Mi abuelita tiene 95 años y casi todos los días los vive tranquila, con normalidad, pero algunos domingos lluviosos, después de la misa en la tarde, confiesa que está enojada "porque hoy Cruz no me llevó a pasear", y no es sino hasta que alguna de sus hijas le recuerda que Cruz, su esposo, está muerto desde hace medio siglo que perdona, comprensiva, "ah, bueno, entonces está bien". Otras veces llora con desconsuelo al darse cuenta de toda su gente muerta, y ante el saber que su madre también se fue ya se desespera al no poder comprender ahora ella quién es, habiendo perdido ese primer arraigo personal. Cuando terminan esos momentos de confusión o, quizá demasiada, proverbial lucidez, sigue con sus 95 años pero todo vuelve a lo normal.
"Yo me llamaba María de los Dolores, que es muy feo", cuenta, "pero cuando las actas se desaparecieron y las tuvieron que rehacer, me lo cambié". Se puso entonces sólo María Dolores, como para liberarse un poco, para ya no pertenecerle a ese mal que carga en el nombre.
María Dolores me quiere mucho, lo sé porque me dice que soy muy bonita, me regala cosas que pepena de lo que las visitas olvidan en su casa y siempre me recuerda que todos los días, sin falta, le reza a San Juditas para que yo me case, no me vaya a quedar.
Habiendo nacido pocos días antes pero 70 años después que ella, ahora no hablamos mucho ni nos entedemos ni lo intentamos, pero en esos domingos lluviosos en que cuenta que en sueños su esposo, su hijo, sus hermanas y todos sus muertos vienen a buscarla y cuando despierta no le queda más que añorar, hablamos, la entiendo, lo intento un poco más.

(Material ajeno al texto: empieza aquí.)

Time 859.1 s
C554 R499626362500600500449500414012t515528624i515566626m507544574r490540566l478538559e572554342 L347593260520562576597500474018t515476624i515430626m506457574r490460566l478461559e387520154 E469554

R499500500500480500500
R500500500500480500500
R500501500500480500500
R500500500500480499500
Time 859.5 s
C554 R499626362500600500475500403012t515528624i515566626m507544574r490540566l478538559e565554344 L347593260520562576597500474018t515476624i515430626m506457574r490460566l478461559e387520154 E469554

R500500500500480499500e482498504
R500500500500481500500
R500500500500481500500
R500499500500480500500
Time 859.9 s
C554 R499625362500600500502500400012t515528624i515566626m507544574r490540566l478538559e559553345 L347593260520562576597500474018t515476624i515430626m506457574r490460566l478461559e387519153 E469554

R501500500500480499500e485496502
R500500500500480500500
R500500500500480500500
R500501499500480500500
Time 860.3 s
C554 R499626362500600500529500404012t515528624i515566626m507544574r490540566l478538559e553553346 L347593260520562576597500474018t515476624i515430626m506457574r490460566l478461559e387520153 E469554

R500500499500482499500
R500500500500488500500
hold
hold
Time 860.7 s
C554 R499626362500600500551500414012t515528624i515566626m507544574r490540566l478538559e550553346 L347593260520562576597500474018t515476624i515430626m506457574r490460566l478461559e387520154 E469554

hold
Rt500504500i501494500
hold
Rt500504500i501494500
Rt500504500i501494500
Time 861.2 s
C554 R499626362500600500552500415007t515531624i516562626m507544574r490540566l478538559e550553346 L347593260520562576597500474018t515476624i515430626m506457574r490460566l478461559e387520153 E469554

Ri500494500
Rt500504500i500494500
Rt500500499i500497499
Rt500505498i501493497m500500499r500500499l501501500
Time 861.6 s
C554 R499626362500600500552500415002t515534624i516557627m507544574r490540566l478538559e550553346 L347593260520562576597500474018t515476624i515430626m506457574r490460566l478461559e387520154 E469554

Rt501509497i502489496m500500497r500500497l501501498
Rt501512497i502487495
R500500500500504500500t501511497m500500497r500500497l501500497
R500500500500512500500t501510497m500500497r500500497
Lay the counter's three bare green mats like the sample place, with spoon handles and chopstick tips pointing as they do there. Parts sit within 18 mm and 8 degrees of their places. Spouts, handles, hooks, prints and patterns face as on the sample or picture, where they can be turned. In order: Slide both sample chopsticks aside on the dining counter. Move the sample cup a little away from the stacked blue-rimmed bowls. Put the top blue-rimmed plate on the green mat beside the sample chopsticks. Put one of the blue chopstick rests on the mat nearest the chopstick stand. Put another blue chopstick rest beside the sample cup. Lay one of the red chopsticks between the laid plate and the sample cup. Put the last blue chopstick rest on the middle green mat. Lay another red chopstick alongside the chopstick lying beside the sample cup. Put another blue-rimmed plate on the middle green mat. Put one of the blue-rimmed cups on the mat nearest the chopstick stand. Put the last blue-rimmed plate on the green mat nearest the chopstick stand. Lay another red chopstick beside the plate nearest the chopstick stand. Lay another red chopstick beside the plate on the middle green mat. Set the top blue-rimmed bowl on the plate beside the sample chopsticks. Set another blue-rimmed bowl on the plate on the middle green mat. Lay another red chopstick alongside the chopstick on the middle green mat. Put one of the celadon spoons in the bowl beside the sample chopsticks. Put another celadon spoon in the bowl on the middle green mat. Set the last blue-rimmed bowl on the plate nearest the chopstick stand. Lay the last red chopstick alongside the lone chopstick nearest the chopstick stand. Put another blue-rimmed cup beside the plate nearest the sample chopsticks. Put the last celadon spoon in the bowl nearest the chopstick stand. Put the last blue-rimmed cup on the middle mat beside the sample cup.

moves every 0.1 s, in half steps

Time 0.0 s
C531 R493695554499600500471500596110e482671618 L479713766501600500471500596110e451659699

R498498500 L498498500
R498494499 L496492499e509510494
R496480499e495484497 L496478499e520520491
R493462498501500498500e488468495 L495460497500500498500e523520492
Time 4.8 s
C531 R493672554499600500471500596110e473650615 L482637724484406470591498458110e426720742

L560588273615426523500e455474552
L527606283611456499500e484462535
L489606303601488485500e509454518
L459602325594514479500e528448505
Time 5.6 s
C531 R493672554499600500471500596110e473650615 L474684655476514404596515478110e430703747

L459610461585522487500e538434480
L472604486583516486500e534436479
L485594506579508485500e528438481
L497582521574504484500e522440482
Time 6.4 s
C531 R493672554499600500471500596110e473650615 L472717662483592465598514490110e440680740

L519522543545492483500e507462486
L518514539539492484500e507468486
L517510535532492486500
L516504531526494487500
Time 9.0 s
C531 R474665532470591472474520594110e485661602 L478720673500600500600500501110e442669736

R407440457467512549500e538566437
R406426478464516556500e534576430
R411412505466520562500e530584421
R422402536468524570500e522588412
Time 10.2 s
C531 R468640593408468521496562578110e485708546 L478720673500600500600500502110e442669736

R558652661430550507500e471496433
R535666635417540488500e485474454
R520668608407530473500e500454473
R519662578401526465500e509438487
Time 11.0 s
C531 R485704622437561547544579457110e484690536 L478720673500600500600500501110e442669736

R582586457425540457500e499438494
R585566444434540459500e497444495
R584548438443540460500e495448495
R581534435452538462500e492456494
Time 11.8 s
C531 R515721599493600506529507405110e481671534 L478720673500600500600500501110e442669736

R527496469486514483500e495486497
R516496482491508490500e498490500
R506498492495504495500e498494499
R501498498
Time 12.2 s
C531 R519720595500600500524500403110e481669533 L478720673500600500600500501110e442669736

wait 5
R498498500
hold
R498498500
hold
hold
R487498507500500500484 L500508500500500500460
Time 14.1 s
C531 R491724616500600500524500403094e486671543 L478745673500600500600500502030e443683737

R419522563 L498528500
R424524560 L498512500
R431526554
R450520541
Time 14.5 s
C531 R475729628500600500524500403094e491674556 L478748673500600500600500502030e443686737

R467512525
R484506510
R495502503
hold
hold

Ella dice que está cansada y, ahora sí, lo que nunca antes, quiere morirse, y yo me averguenzo de mi propio cansancio, de mi ridícula languidez vital tan injustificada ante sus 70 años más de aguantar.
En esos domingos lluviosos en que mi abuelita se enoja porque sus muertos no la visitan, yo la acompaño, hablamos y poco a poco nos va cayendo el silencio, pero no como un peso, sino como una respetuosa cortesía a lo que ahí va a ocurrir. Sé que ella llama a la muerte y yo la acompaño, sé que la espera y yo la acompaño, pero por una vez, sólo por esos momentos y por algo que quizá lleve el nombre de admiración, no me alcanzan las manos para enumerarme razones para no estar tan triste, tan harta, tan gastada apenas ahora, tan pronto. Y es entonces cuando soy un poquito más feliz, porque ese momento, esa espera pacífica, necesaria, tiene más valor que todos mis lamentos. La amarguez me la guardo, ella llama a la muerte y yo sólo la acompaño.